Setelah meninggalkan Jakarta dalam kondisi hujan ringan, kami tiba di Praya Lombok International Airport dengan cuaca cerah sekitar pukul 14.30 WITA. Di bandara tersebut, kami di sambut pertunjukan alat musik tradisional Suku Sasak.Gendang khas Lombok yang bernama gendang beleq ditambah alat musik rebana, menambah semangat kami menelusuri salah satu pulau di Nusa Tenggara Barat tersebut.Terdengar lagu bernuansa islami yang didendangkan oleh para pria berpakakaian tradisionalnya, yaitu lambung.

Pulau Lombok merupakan salah satu pulau di Kepulauan Sunda Kecil yang masuk dalam provinsi Nusa Tenggara Barat.Kota Mataram sebagai Ibu Kota Provinsi Nusa Tenggara Barat dikelilingi oleh empat kabupaten.Di antaranya Kabupaten Lombok Barat, Kabupaten Lombok Tengah, Kabupaten Lombok Timur, serta Kabupaten Lombok Utara.

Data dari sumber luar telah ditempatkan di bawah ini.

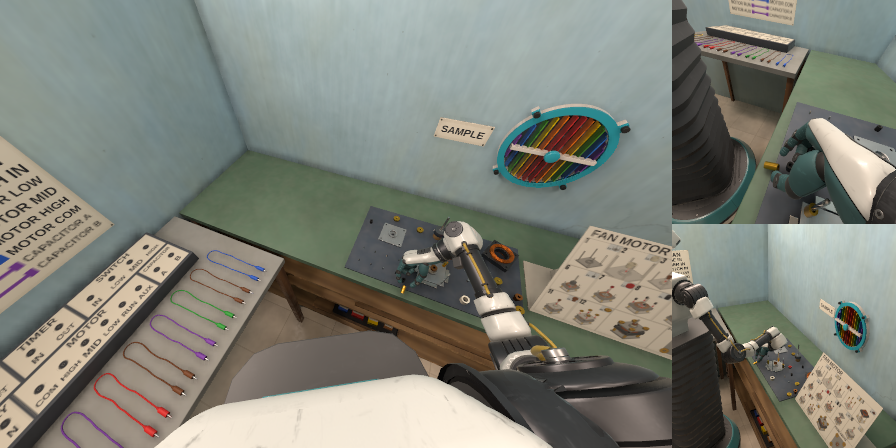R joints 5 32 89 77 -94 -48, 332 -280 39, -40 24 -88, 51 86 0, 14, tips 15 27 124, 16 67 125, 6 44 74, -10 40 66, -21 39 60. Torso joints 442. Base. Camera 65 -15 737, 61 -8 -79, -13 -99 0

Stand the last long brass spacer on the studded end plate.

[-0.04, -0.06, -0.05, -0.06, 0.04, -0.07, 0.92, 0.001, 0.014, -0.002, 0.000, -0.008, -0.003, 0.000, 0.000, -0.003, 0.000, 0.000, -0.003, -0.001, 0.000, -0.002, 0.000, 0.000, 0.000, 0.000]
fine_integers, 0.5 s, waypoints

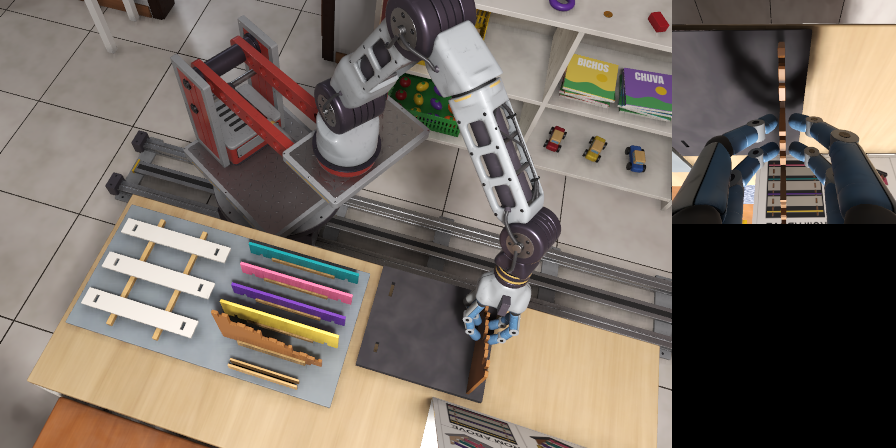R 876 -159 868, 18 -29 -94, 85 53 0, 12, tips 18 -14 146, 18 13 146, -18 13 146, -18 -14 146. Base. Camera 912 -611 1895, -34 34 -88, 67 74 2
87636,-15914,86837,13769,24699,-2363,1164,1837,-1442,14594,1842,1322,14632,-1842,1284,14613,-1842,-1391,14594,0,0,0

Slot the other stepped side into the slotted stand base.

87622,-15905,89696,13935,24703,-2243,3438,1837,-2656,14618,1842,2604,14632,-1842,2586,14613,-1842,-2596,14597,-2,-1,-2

Dari lokasi Bandara Praya yang letaknya ada di Kabupaten Lombok Tengah, kami kemudian menuju ke Hotel Santika yang berada di Kota Mataram.Perjalanan memakan waktu sekitar 40 menit dari bandara.Sambil menengok ke sekeliling, kami bisa melihat area persawahan yang luas.Sesekali kami mendapati bangunan-bangunan perumahan modern yang berada di tengah persawahan.Ketika kami sampai keKota Mataram, kami melihat pemandangan yang tertata rapi. Kota Mataram memang menjadi satu daya tarik Pulau Lombok karena terdapat banyak ruang terbuka publik.

Tepat di depan Hotel Santika, Mataram, ada satu taman yang menjadi ikon Kota Mataram, yaitu Taman Sengkareang. Di Taman ini, terdapat satu air mancur buatan di bagian tengah, selai itu pada sisi kanan terdapat area bermain anak. Taman ini menjadi pilihan masyarakat Kota Mataram untuk bersantai di sore hari dikelilingi jajanan kaki lima dengan harga yang terjangkau. 






Tak jauh dari Taman Sengkareang, terdapat bangunan mesjid yang megah. Bangunan tersebut bernama Islamic Centre yang berada di Jalan Udayana, Kecamatan Selaparang, Mataram. Mesjid seluas sekitar 7,6 hektar ini akan menyala dengan lampu warna-warni pada malam hari. Kecantikan dari warna lampu itu membuat mesjid ini juga ramai dikunjungi masyarakat setempat untuk sekadar mengambil foto.

Pantai Senggigi, Lombok Barat

Hari Minggu, 19 Februari 2017, sekitar pukul 17.00 WITA, kami beranjak menyaksikan sunset di Pantai Senggigi. Pantai ini berada di Kecamatan Batu Layar, Kabupaten Lombok Barat, Provinsi Nusa Tenggara Barat. Perjalanan kami dari Kota Mataram untuk sampai ke pantai ini memerlukan waktu sekitar 30 menit. Jalanan yang berkelok serta pohon-pohon rindang menjadi pemandangan kami selama perjalanan.


Biaya tiket masuk ke Pantai ini sangat terjangkau. Di luar biaya parkir kendaraan, setiap orang hanya perlu membayar Rp1000 untuk masuk ke dalamnya. Suasana pada hari itu lumayan padat, mengingat banyak wisatawan yang ingin menghabiskan akhir pekan di Pantai ini. Tenggelamnya matahari baru dapat kami saksikan sekitar 18.30 WITA. Keelokan warna orange serta langit yang mulai gelap memunculkan siluet jingga yang menawan. Saat itulah para pelancong mulai mengabadikan momen sunset ini.


Selain menyuguhkan keindahan pantai, di sekitar area Senggigi juga ada dua destinasi yang terkenal, yaitu Batu Bolong dan Batu Layar. Batu Bolong merupakan pura yang di bangun di atas karang. Menurut legenda yang  diceritakan oleh masyarakat sekitar, zaman dahulu pura ini digunakan sebagai tempat pengorbanan para gadis. Gadis (perawan) ini diserahkan sebagai makanan ikan hiu yang ada di laut.Ada juga yang mengatakan jika pura ini biasa digunakan sebagai lokasi para wanita patah hati yang hendak menerjunkan diri ke laut.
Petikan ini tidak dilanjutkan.